If you need what the MPD has to offer, and you won't something with more knobs and faders than the PadKontrol this is for you. I don't regret buying it at all.
This is a review for the MPD24 MIDI Control Surface. It's a USB device that plugs seamlessly into your computer for use as a MIDI Controller in your various DAWs. In general, I think it's a great investment for the short price of $150.
What you would notice first is the striking resemblance to its older, bigger brother, the MPC series of Samplers and Drum Machines. They are both made by Akai, which is the reason for this resemblance. Once you realize that it is made by Akai, the well-known father of the drum pad machine, you will feel much better about purchasing the MPD.
As we get into the bulk of this review, I just wanted to say one thing. I had originally bought the MPD16. It does not have a screen, and it looks like an M-Audio Trigger Finger. (I will review the MPD16 next). I loved the MPD16 so much, and I thought that the MPD24 would be even better, and I was not disappointed.
First off, the MPD is built very solid. It's a great piece of handiwork. The faders and the knobs are solid. The buttons will not stick in, and the overall solidity of the product is unprecedented. You can probably take it around with you if you travel because it's a rugged little piece of equipment.

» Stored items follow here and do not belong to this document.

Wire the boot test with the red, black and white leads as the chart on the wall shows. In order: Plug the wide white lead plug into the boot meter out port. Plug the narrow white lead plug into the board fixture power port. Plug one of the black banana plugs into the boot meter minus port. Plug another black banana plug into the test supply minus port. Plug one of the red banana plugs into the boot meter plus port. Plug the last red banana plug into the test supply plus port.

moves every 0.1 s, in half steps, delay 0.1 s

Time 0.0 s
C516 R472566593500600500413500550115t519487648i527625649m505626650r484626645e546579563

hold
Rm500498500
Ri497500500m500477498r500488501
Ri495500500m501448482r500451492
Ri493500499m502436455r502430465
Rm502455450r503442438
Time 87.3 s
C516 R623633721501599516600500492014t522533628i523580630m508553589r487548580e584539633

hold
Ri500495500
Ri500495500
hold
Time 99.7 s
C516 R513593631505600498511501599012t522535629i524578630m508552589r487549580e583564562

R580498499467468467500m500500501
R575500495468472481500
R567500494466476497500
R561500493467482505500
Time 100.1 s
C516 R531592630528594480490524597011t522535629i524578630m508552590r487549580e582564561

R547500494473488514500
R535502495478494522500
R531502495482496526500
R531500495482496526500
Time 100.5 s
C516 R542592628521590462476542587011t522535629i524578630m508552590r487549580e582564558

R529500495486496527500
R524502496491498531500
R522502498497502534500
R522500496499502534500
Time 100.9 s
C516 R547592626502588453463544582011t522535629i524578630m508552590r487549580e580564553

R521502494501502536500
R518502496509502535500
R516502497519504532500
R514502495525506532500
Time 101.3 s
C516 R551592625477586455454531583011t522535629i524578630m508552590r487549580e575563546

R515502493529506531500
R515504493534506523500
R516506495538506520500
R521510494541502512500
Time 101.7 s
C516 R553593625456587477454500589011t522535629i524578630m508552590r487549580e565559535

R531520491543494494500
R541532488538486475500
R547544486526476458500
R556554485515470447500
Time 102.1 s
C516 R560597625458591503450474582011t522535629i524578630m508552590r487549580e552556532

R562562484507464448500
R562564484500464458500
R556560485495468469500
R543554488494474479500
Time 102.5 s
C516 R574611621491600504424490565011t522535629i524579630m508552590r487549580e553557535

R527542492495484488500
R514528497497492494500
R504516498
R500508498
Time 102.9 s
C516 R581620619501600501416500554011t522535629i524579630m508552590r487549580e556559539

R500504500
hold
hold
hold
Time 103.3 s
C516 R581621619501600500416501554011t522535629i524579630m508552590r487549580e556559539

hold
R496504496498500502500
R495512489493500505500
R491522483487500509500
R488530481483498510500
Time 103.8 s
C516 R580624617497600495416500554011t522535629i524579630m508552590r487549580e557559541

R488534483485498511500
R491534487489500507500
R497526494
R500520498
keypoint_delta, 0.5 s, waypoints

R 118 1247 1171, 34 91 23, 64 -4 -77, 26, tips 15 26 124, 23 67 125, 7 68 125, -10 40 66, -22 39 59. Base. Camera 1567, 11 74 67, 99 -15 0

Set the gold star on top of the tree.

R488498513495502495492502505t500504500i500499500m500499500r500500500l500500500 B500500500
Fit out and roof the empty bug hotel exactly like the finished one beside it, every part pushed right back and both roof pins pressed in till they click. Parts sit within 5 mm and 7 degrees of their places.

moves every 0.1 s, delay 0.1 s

Delving into the features is what this next section will cover. First off, it has eight knobs and six faders that you can program to link to aspects in your DAW. That seems to be a great feature of this piece of hardware. Many other MIDI controllers will skimp on the knobs and not even have faders, so this is a big +1 for the MPD. Another feature that I really love is the presets for the drum plug-ins on your favorite DAWs. As I sit next to the MPD as I write this review, I'm going to name off a couple of the presets for your favorite DAWs:
- Presets 2 and 3 are for Reason's ReDrum.
- Preset 5 is for Ableton's Live.
- Preset 7 is for the Battery Drum Machine.
- Preset 11 is for Cubase LE, the free version.
- Preset 12 is to emulate the pad setup of the MPC 2500.
Those are just a few of the presets. After that, you have over fifteen slots to program your own configurations in.
Under the screen, you have a selection of FOUR pad banks. You can change your programs here, too. Not to mention the classic 16 Level switch and Full Level switch.
When it comes to features, the MPD is teeming with them.
The last part of this review will cover the thing most are worried about, the price. Worry no more! One week's paycheck for most of you on a 9-5 will score you one of these. It's a shallow price at just $150, and I feel that it is worth it. You can go with the PadKontrol or the Trigger Finger, but I picked this one because I trust Akai, especially in the drum pad control market. I would recommend this to anybody, for the price.
Overall, I think that this is a great product. What I liked most about it was the feeling of the pads. They feel great, like a true MPC. They're a little thinner, however. What I liked least was the little ease of navigation on the screen. If you do not study the manual very carefully, you will get lost in a world of confusion when it comes to the fragmented words that display on the screen. The value, going for $150, is unchallenged. If I could buy it again, I would.